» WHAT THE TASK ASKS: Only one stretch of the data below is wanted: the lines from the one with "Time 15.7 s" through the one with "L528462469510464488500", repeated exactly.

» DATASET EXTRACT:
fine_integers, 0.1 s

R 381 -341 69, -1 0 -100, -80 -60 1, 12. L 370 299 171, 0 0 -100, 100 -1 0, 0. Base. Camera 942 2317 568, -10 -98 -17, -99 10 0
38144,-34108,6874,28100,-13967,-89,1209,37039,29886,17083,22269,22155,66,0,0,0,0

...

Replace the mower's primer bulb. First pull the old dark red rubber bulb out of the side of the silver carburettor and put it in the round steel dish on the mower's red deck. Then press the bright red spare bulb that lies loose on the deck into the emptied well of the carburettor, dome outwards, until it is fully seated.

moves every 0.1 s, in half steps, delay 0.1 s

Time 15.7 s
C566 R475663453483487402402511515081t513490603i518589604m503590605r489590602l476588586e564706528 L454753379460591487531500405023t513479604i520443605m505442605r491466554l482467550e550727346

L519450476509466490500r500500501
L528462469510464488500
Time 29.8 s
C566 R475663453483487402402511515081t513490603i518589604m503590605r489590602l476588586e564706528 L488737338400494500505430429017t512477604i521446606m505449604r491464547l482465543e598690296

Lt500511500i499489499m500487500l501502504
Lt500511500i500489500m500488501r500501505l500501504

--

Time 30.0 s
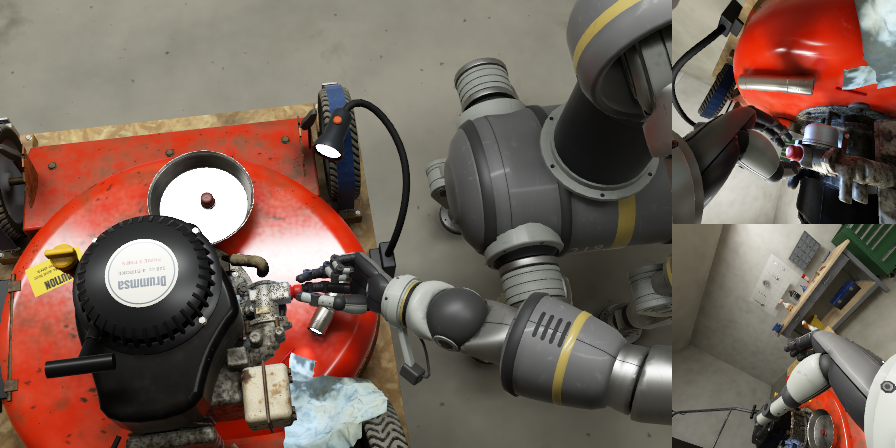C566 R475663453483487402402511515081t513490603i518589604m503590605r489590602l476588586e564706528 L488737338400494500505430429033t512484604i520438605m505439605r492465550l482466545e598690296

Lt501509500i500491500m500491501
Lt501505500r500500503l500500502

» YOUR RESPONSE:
Time 15.7 s
C566 R475663453483487402402511515081t513490603i518589604m503590605r489590602l476588586e564706528 L454753379460591487531500405023t513479604i520443605m505442605r491466554l482467550e550727346

L519450476509466490500r500500501
L528462469510464488500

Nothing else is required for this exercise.